Description of problem: After bootstrapped a windows node by wmcb.exe, windows kubelet continuously report error "failed to list vm sizes in GetVolumeLimits". PS C:\k> Get-Content .\kubelet.log -tail 1 -wait ... E1105 11:02:49.233810 3360 azure_dd.go:172] failed to list vm sizes in GetVolumeLimits, plugin.host: winnode, location: eastus E1105 11:02:49.233810 3360 azure_dd.go:172] failed to list vm sizes in GetVolumeLimits, plugin.host: winnode, location: eastus E1105 11:02:49.233810 3360 azure_dd.go:172] failed to list vm sizes in GetVolumeLimits, plugin.host: winnode, location: eastus Version-Release number of selected component (if applicable): OCP version: 4.2 GA # ./openshift-install version ./openshift-install v4.2.0 built from commit 90ccb37ac1f85ae811c50a29f9bb7e779c5045fb release image quay.io/openshift-release-dev/ocp-release@sha256:c5337afd85b94c93ec513f21c8545e3f9e36a227f55d41bc1dfb8fcc3f2be129 windows-machine-config-operator version: # git tag 0.1 windows instance: MicrosoftWindowsServer:WindowsServer:2019-Datacenter-with-Containers:latest How reproducible: Always Steps to Reproduce: 1. Install OCP 4.2 GA in Azure 2. Launch and configure windows instance 3. Bootstrap windows node via wmcb > .\wmcb.exe initialize-kubelet --ignition-file worker.ign --kubelet-path kubelet.exe {"level":"info","ts":1572947207.8846965,"logger":"wmcb","msg":"Bootstrapping completed successfully"} 4. Check log file in C:\k\kubelet.log Actual results: Windows kubelet continuously report error "failed to list vm sizes in GetVolumeLimits". PS C:\k> Get-Content .\kubelet.log -tail 1 -wait ... E1105 11:02:49.233810 3360 azure_dd.go:172] failed to list vm sizes in GetVolumeLimits, plugin.host: winnode, location: eastus E1105 11:02:49.233810 3360 azure_dd.go:172] failed to list vm sizes in GetVolumeLimits, plugin.host: winnode, location: eastus E1105 11:02:49.233810 3360 azure_dd.go:172] failed to list vm sizes in GetVolumeLimits, plugin.host: winnode, location: eastus Expected results: No such error reported Additional info:
I believe the error is related to https://kubernetes.io/docs/concepts/storage/storage-limits/#dynamic-volume-limits. In short, it means we're querying azure api to find the dynamic volume limits for the given Windows VM but since we didn't provide the cloud config which has service principal with access to query the azure api, kubelet is reporting this error. What's the output of `oc get nodes`? Do you see that the Windows node is not ready?

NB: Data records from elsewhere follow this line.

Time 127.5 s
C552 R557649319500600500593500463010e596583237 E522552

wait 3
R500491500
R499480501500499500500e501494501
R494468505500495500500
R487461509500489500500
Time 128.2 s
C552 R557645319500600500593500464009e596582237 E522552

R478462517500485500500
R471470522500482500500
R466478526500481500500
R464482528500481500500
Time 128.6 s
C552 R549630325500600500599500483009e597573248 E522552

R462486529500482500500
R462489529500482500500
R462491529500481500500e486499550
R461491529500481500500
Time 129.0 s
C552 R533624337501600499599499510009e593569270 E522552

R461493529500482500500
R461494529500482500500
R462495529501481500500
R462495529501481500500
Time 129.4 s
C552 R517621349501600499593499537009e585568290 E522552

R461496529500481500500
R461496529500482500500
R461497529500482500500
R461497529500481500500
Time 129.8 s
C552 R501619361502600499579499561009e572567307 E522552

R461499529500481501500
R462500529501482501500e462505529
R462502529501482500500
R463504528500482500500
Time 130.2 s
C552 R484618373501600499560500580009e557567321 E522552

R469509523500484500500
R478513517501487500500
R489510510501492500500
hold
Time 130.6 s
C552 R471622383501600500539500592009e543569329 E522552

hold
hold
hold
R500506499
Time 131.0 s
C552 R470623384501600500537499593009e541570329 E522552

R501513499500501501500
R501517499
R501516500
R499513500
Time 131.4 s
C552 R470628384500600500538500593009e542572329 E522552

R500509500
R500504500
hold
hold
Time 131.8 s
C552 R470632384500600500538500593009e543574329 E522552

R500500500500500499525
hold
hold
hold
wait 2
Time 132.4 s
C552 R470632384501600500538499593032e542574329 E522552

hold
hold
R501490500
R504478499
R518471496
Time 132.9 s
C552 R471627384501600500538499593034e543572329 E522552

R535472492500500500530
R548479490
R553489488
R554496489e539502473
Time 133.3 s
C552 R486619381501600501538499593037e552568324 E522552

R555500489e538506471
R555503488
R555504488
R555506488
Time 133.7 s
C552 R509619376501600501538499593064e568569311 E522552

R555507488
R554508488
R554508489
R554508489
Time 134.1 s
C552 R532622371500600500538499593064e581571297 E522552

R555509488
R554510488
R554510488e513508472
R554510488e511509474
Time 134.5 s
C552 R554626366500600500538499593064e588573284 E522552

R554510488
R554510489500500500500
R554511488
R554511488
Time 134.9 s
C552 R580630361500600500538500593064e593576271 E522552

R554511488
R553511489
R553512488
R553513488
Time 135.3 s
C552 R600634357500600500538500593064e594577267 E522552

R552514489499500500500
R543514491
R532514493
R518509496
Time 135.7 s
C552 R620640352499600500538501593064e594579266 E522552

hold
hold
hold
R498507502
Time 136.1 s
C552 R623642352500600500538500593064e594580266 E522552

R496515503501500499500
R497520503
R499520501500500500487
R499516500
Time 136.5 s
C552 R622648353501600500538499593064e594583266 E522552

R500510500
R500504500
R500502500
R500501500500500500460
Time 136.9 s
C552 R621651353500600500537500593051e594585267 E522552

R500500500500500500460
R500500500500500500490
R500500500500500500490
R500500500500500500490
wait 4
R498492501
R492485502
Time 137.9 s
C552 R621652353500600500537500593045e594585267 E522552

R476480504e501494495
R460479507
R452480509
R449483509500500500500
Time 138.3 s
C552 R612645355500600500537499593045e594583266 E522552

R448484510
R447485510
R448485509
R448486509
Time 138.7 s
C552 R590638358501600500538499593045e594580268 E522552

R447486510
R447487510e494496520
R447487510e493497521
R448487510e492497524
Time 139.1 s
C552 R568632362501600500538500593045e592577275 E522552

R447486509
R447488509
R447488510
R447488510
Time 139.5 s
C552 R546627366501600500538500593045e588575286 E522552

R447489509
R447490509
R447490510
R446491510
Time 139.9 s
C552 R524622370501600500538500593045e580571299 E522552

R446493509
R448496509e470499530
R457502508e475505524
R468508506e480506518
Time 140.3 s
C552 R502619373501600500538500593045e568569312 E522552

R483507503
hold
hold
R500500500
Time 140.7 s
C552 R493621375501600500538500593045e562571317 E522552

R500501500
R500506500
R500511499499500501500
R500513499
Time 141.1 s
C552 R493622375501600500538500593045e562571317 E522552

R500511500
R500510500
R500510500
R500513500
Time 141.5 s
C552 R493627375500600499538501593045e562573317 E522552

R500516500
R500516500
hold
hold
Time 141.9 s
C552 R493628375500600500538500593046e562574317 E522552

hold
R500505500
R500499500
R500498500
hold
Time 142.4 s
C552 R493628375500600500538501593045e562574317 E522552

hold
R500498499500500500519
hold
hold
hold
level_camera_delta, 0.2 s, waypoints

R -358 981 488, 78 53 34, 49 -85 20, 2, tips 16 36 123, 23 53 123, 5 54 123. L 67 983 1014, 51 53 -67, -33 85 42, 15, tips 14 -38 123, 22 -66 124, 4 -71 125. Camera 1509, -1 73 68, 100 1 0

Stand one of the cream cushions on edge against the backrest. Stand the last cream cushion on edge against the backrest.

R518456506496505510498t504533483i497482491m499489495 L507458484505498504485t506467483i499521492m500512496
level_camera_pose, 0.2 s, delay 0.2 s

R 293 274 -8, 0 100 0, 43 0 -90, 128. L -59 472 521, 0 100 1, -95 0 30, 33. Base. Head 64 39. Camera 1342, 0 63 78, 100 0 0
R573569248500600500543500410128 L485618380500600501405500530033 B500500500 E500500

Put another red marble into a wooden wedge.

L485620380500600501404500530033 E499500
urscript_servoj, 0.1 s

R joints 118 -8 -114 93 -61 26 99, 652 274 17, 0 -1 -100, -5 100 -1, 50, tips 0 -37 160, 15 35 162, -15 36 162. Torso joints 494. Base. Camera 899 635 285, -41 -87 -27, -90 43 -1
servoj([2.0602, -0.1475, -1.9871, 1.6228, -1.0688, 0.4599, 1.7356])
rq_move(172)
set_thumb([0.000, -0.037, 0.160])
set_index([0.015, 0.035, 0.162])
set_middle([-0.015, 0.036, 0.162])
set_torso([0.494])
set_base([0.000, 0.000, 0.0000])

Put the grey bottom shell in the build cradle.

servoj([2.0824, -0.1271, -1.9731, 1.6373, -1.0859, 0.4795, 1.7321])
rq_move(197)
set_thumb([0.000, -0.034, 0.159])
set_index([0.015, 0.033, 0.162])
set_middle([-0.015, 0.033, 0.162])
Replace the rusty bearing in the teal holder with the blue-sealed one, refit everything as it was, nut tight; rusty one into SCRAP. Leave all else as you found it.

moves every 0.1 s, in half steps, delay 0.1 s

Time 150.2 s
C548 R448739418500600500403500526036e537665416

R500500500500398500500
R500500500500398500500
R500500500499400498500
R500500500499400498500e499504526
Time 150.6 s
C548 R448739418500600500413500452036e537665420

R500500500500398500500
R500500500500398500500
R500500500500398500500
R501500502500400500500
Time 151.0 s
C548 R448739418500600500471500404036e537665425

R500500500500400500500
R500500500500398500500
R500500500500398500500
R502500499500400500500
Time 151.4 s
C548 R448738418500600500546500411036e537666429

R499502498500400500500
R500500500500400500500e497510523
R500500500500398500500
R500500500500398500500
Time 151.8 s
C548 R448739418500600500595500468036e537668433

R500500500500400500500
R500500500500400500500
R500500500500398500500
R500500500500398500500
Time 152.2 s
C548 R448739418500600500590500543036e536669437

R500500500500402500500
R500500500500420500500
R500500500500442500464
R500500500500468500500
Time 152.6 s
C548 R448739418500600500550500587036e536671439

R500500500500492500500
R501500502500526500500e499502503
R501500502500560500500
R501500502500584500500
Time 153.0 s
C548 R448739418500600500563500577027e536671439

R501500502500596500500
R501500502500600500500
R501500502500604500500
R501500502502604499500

(In reply to ravig from comment #1) > I believe the error is related to > https://kubernetes.io/docs/concepts/storage/storage-limits/#dynamic-volume- > limits. In short, it means we're querying azure api to find the dynamic > volume limits for the given Windows VM but since we didn't provide the cloud > config which has service principal with access to query the azure api, > kubelet is reporting this error. We do provide the cloud.conf for azure. Without the config, the kubelet will fail to come up on Azure worker nodes. Please see https://github.com/openshift/windows-machine-config-operator/pull/58 > What's the output of > `oc get nodes`? > > Do you see that the Windows node is not ready? This does not affect the Windows node from becoming ready.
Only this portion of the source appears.